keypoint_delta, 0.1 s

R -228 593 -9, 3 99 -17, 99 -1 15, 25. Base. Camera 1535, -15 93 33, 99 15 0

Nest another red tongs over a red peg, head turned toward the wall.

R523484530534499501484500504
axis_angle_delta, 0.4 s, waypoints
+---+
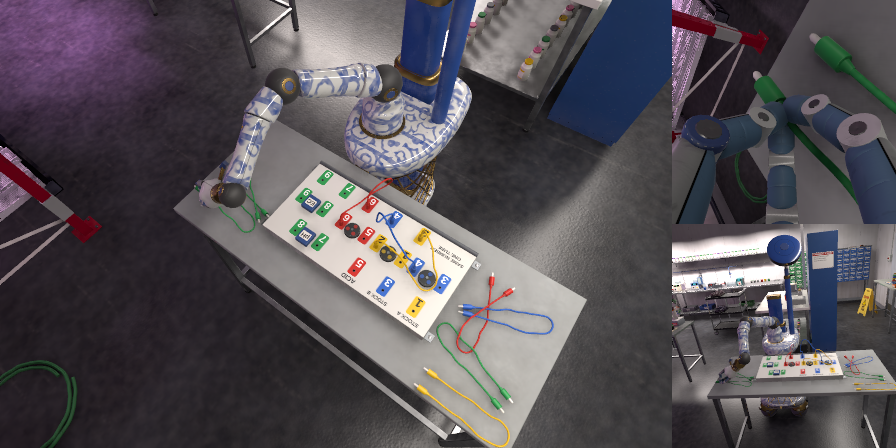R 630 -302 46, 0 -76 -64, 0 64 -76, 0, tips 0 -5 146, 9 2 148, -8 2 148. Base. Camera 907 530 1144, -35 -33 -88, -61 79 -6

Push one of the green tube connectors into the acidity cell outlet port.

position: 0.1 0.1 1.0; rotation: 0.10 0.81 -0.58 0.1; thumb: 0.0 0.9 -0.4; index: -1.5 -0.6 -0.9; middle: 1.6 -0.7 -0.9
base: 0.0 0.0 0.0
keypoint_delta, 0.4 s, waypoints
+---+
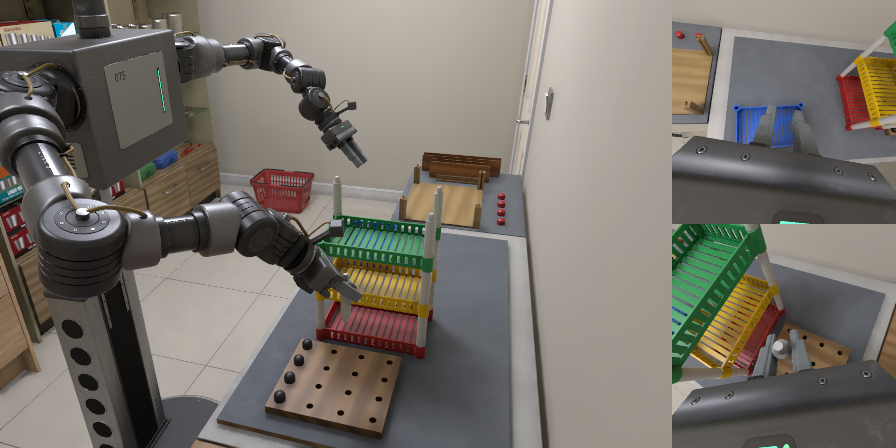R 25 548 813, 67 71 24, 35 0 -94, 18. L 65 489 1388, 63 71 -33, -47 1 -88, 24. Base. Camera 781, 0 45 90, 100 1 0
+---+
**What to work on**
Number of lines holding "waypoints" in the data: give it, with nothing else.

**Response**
2